As a quality professional, you know the value of an eQMS. You’re aware of the drawbacks of manual or paper-based systems and how an eQMS can enhance speed, safety, and efficiency in your organization.

Perhaps you’ve already identified the ideal eQMS that aligns with your needs and are eager to make the purchase. But here’s the challenge - you must secure approval from your executive management team. 

First things first, don’t assume they share your enthusiasm or understanding of an eQMS - the reality is that they may not even be familiar with the concept. To gain their approval, you must build a convincing business case that highlights the problems that need to be addressed and shows how your proposed eQMS solution will effectively resolve them, offering an attractive return on investment.

Given the significant financial commitment involved, you’ll need to present your case persuasively—think of yourself as a salesperson. While this may feel outside your comfort zone, we’ve created this guide to help you effectively convince your executives to say “Yes” to your eQMS investment.




Put yourself in the shoes of your management team 

While you may want to implement an eQMS to improve your CAPA handling, streamline your audit process, or put an end to manual chasing of employees who are overdue on their training tasks - here, we’re talking about your pains as a quality professional - and not your CEO’s. Therefore, these problems that YOU need to solve will not resonate with your executive team. 

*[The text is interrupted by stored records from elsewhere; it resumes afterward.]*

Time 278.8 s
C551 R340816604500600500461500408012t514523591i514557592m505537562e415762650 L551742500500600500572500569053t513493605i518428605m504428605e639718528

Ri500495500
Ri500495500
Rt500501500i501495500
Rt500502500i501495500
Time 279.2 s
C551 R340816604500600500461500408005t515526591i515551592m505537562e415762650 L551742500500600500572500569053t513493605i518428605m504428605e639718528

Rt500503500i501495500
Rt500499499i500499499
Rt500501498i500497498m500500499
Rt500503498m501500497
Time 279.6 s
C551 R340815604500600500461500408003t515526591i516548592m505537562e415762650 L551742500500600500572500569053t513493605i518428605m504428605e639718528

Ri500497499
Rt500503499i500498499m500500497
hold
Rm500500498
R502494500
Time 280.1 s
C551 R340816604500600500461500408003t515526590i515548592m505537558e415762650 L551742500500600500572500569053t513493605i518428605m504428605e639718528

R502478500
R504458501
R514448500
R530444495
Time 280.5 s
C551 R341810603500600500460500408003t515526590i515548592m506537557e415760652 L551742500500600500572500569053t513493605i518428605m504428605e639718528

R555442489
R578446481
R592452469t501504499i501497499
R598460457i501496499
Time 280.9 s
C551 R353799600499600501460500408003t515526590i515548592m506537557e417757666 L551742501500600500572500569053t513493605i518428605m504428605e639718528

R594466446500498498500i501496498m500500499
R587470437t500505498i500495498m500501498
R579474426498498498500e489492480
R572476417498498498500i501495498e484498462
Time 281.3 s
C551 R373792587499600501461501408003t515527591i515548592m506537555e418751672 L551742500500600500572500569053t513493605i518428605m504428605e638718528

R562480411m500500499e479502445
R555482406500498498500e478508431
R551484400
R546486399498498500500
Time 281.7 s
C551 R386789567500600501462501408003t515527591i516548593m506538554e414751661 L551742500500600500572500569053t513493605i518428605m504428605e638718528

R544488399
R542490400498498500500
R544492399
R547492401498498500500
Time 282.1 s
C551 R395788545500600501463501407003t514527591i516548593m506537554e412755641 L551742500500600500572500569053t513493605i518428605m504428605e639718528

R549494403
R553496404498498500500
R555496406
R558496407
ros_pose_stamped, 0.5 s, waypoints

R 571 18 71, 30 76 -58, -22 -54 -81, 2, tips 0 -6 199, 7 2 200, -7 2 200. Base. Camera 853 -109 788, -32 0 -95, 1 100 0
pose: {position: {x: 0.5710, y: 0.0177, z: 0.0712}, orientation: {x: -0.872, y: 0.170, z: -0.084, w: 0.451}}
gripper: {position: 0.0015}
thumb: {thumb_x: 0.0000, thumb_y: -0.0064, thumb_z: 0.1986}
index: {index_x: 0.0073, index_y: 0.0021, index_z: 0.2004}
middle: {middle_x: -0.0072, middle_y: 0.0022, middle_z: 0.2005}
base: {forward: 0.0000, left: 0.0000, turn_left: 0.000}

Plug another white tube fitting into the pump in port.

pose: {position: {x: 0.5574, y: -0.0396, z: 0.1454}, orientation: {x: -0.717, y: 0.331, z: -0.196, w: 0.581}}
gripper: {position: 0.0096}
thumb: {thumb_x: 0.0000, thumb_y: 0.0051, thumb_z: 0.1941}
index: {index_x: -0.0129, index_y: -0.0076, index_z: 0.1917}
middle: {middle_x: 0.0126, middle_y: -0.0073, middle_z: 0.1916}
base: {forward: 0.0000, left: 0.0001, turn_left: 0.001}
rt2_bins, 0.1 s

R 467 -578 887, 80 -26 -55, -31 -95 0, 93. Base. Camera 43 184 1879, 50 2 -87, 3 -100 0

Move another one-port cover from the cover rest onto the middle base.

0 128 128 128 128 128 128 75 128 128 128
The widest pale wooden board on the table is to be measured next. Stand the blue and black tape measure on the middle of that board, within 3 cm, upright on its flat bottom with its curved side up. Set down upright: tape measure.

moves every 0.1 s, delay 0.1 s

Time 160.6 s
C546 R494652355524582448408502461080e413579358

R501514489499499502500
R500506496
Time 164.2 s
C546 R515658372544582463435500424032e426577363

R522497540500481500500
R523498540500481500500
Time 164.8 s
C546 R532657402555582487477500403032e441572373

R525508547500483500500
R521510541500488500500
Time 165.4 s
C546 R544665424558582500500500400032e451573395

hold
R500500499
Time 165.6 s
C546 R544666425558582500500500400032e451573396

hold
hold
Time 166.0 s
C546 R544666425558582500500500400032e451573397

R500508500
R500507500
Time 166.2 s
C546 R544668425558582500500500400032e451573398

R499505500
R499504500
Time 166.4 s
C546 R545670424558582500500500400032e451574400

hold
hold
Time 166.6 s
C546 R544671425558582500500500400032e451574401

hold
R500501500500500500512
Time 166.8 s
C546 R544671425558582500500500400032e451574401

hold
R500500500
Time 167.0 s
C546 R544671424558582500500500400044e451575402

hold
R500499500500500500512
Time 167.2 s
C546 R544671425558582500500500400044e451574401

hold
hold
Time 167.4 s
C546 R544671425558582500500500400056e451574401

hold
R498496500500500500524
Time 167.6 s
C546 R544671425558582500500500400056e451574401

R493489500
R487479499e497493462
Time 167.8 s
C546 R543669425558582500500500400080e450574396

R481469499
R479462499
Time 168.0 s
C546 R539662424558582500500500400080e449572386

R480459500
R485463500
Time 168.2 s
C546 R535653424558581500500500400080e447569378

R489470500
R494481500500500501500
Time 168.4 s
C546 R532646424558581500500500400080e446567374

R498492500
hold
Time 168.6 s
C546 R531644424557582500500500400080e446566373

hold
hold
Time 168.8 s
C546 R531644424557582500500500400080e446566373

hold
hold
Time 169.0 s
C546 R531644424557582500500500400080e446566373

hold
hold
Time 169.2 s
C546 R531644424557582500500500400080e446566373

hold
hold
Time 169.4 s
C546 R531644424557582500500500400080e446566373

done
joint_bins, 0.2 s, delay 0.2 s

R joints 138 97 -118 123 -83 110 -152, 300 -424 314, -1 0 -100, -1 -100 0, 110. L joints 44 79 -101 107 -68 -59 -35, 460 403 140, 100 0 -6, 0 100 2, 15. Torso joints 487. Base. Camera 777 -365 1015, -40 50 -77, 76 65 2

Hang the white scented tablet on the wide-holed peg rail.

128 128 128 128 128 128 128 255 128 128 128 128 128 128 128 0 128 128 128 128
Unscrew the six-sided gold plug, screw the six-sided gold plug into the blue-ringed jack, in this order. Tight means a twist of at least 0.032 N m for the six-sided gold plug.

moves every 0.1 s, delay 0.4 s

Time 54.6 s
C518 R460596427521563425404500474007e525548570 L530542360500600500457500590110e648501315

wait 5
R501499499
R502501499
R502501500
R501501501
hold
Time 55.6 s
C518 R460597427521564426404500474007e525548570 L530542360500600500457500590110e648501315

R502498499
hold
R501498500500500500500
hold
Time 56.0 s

The key to convincing your top management team is flipping your approach and answering the question: how is an eQMS going to solve THEIR problems? 

Remember, your pains and priorities are not the same as your organization’s executive teams’. The leaders at your company have many competing priorities; they’re playing a delicate balancing game of speed and bringing innovative, safe products to market while controlling the costs of running the business. 

If budgets are tight, will they consider an investment into something that doesn’t increase revenue or cut down on costs? 

That’s why you shouldn’t be disheartened if your CFO does not immediately see the financial benefits and return on investment of an eQMS. The only way to get your management team’s attention is by presenting an impressive business case, which we will teach you how to create.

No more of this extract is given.